Source: Chicago Fire goalkeeper stats

=== National team participation ===
Four Fire players have been called up to play for their senior national teams during this season.

| Players | Team | Competition | Opponent | Date | Goals | Minutes | Ref |
|---|---|---|---|---|---|---|---|
| Brandon Vincent | United States | Friendly | Canada | February 5, 2016 | 0 | 45' |  |
| Matt Polster | United States | Friendly | Canada | February 5, 2016 | 0 | unused sub |  |
| David Accam | Ghana | 2017 Africa Cup of Nations qualification | Mozambique | March 24, 2016 | 0 | 0' (injury) |  |
| David Accam | Ghana | 2017 Africa Cup of Nations qualification | Mozambique | March 27, 2016 | 0 | 0' (injury) |  |
| David Arshakyan | Armenia | Friendly | Czech Republic | August 31, 2016 | 0 | unused sub |  |
| David Accam | Ghana | 2017 Africa Cup of Nations qualification | Rwanda | September 3, 2016 | 0 | Earned a start |  |
| David Arshakyan | Armenia | 2018 FIFA World Cup qualification | Denmark | September 4, 2016 | 0 | 70' |  |
| David Accam | Ghana | Friendly | Russia | September 6, 2016 | 0 | 12' |  |

== Recognition ==
=== MLS Goal of the Week ===

| Week | Player | Report |
|---|---|---|
| 24 | ARG Luis Solignac | GOTW |

=== MLS Team of the Week ===

| Week | Player | Position | Report |
| 5 | NED Johan Kappelhof | D | Report |
| 17 | BRA Rodrigo Ramos | D | Report |
| 24 | GHA David Accam | F | Report |
| 26 | USA Sean Johnson | GK | Report |
| POR João Meira | D |
| NED Michael de Leeuw | F |

===MLS All-Star Game===

| Position | Player | Report |
|---|---|---|
| Defender | USA Brandon Vincent | Report |

===MLS 24 under 24===
Chicago Fire midfielder Matt Polster was selected to Major League Soccer's "24 under 24" list, an annual ranking of the top players in the league under the age of 24.

===Team annual awards===
Forward/midfielder David Accam was named the team's Most Valuable Player and Golden Boot winner for the second year in a row in both categories. In 24 league matches Accam scored nine goals and had five assists. Accam also had team-high 14 goals across all competitions of the season.

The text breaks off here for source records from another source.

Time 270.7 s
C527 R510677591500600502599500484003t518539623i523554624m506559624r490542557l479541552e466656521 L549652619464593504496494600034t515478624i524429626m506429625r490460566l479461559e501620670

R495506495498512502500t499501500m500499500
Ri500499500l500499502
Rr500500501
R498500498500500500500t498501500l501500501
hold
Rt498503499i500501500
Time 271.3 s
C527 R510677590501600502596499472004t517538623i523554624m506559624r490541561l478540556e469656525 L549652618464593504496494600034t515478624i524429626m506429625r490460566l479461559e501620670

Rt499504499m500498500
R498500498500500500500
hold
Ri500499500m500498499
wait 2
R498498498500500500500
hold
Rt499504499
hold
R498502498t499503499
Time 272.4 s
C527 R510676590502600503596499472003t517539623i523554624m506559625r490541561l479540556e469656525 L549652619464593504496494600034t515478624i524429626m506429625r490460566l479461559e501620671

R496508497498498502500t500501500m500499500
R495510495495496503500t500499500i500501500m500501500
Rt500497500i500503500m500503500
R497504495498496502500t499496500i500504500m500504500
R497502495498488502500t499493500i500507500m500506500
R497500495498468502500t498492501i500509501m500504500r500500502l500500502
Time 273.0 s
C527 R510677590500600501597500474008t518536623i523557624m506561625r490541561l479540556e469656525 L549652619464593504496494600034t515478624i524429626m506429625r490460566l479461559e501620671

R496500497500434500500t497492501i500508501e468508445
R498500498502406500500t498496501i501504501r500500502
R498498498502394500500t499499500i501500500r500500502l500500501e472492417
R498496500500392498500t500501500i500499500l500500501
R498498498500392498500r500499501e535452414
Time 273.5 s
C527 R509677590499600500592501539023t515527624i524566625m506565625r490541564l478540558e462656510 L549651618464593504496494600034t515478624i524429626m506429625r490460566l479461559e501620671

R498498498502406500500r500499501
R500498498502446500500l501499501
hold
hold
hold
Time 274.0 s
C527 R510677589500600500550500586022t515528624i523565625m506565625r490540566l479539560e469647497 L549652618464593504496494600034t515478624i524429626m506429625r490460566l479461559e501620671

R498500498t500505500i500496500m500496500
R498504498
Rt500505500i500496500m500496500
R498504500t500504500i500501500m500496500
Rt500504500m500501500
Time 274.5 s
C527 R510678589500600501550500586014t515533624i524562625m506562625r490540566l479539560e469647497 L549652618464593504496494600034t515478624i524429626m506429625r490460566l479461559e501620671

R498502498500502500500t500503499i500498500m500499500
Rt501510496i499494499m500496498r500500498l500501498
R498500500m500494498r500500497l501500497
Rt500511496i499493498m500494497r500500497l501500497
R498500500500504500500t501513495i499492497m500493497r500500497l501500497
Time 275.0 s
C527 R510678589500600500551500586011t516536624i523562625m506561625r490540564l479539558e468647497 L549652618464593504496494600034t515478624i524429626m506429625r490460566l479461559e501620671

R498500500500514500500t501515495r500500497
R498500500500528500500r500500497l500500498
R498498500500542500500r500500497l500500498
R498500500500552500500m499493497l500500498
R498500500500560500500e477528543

In his first year with the club Johan Kappelhof was named the Defensive Player of the Year. Tied with Jonathan Campbell for a team-high 33 league appearances, Kappelhof made 85 clearances, 17 blocks and 113 interceptions during his first MLS campaign.

Goalkeeper Sean Johnson was chosen Section 8 Chicago Supporters' Player of the Year.

== Kits ==

| Type | Shirt | Shorts | Socks | First appearance / Info |
|---|---|---|---|---|
| Home | Red | Red | Red |  |
| Away | White | White | White |  |

=== Primary kit ===
The new primary kit for 2016 season was officially unveiled on January 25, 2016. The jersey features an all-red design with the return of the iconic white bar across the chest. The Chicago city flag embossed on the lower front for the jersey's jock tag.

=== Secondary kit ===
According to the league's bi-annual rotation of kits the secondary kit carried over from the previous season.
It was originally unveiled on March 2, 2015. The design and details were inspired by the City of Chicago flag.

== Draft pick trades ==
Picks acquired:
- 2016 MLS SuperDraft second round pick from D.C. United in exchange for forward Patrick Nyarko.
- 2016 MLS SuperDraft third round pick from New York Red Bulls in exchange for goalkeeper Kyle Reynish.
- 2017 MLS SuperDraft natural first round pick from Philadelphia Union in exchange for the top spot in the MLS Allocation Ranking Order.
- 2019 MLS SuperDraft natural third round pick from D.C. United in exchange for forward Kennedy Igboananike.

Picks traded:
- 2016 MLS SuperDraft conditional pick to Los Angeles Galaxy in exchange for Greg Cochrane.
- 2016 MLS SuperDraft natural second round pick to Orlando City SC in exchange for Eric Gehrig.
- 2017 MLS SuperDraft natural second round pick to Columbus Crew SC in exchange for the Discovery Priority on Khaly Thiam (however, pursuant to the trade agreement, if Thiam starts in 12 or more 2016 MLS regular season games, or if his loan is extended or successfully converted into a transfer following the 2016 season, Columbus will receive General Allocation Money instead of the SuperDraft pick).